マニフォールド氏の突然の失脚により、BPで続く深刻な経営混乱はさらに長引くことになる。BPは長年の業績低迷から立て直しを図る局面にあった。マニフォールド氏は、マリー・オーキンクロス前最高経営責任者(CEO)の退任と、後任としてメグ・オニール氏を起用する人事で重要な役割を果たしていた。

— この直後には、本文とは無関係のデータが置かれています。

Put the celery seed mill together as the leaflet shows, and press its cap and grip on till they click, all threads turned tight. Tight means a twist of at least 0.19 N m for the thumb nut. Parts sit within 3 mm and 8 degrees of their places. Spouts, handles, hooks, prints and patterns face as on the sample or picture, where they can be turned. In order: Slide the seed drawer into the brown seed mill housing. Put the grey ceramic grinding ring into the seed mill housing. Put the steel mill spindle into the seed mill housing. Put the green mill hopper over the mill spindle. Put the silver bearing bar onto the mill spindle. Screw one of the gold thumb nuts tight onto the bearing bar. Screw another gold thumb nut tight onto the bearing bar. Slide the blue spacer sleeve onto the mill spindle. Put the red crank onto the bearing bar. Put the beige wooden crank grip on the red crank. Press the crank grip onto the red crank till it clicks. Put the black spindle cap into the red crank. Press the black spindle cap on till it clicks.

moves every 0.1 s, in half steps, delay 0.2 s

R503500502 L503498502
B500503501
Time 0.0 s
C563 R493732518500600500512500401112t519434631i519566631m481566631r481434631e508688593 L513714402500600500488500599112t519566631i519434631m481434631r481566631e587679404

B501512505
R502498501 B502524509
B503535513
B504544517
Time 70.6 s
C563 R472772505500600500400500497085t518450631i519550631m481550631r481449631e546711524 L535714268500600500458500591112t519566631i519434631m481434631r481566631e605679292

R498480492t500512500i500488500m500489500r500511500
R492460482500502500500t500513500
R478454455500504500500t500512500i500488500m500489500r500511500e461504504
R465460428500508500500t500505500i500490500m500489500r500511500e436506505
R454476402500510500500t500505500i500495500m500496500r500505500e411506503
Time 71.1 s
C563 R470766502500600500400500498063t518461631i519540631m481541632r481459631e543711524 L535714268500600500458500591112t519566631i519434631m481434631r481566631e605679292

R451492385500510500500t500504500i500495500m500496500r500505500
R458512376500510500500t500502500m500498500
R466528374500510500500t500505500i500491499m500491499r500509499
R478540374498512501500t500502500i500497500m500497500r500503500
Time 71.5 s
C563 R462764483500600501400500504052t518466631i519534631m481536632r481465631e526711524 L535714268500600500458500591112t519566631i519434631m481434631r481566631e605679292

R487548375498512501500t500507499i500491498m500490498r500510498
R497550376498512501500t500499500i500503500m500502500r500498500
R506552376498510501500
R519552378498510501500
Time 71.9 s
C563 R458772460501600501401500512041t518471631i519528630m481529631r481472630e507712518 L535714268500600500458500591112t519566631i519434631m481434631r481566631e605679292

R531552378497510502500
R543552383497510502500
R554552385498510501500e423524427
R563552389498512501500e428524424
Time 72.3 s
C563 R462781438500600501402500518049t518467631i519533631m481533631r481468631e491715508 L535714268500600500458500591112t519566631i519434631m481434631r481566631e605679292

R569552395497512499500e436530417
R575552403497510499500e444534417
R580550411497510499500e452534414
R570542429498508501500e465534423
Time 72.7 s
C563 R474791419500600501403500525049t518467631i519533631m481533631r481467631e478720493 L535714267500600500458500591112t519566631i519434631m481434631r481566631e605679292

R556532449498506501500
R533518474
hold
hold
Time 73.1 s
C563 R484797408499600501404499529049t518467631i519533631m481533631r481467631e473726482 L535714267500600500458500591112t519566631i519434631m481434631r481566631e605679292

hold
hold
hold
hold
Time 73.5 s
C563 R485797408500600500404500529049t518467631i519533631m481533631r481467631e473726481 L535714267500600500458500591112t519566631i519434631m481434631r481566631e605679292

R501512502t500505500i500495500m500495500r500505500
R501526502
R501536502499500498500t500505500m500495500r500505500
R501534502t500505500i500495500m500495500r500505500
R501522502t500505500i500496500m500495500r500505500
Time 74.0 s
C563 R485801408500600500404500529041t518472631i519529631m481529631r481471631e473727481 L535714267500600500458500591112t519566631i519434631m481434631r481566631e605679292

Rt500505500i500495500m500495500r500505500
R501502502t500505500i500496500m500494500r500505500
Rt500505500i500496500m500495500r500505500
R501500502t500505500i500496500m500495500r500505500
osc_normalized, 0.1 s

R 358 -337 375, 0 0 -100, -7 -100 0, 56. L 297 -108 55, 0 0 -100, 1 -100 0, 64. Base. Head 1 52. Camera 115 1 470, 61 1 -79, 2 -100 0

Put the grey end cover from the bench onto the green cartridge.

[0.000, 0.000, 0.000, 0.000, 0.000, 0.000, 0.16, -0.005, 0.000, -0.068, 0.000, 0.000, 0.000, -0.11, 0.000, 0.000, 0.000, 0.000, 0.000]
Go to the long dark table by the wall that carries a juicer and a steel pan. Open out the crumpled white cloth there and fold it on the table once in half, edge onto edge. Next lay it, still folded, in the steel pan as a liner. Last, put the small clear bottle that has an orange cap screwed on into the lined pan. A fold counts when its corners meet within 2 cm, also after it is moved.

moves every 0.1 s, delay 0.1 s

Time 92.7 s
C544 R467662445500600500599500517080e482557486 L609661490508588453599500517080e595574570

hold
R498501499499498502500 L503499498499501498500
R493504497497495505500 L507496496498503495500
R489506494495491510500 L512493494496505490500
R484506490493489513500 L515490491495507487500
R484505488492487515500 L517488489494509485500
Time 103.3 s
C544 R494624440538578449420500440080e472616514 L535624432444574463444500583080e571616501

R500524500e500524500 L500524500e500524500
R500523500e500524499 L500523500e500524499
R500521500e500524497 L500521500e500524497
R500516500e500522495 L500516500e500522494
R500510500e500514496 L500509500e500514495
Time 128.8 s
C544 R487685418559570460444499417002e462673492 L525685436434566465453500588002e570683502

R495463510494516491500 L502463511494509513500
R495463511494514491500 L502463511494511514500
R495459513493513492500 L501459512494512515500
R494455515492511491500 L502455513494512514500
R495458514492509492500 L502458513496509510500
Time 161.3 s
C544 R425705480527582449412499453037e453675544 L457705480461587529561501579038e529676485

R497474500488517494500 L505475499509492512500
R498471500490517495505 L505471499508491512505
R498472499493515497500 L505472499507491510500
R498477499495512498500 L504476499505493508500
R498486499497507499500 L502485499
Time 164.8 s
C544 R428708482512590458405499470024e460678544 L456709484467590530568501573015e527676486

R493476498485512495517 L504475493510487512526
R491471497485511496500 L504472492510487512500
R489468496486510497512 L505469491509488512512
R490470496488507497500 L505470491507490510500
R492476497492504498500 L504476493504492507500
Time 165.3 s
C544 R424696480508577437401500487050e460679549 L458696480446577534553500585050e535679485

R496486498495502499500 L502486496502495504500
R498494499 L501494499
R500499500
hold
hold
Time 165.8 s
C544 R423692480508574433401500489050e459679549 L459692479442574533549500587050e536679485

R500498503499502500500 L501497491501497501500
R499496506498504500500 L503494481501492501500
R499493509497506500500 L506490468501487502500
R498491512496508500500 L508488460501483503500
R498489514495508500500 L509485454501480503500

マニフォールド氏は建設資材業界の元経営幹部で、昨年後半にBPへ加わった。不振のグリーン投資の巻き戻しと化石燃料分野への投資拡大をより迅速に進める経営改革を推進。投資家の信頼回復に向けて断固とした施策を打ち出してきたことで、複数の主要投資家の間でおおむね高い評価を得ていた。
会長解任の報道を受けて、BP株は一時、9%余り下げる場面もあった。
原題:BP Fires Board Chair on Governance Concerns Only Months Into Job(抜粋)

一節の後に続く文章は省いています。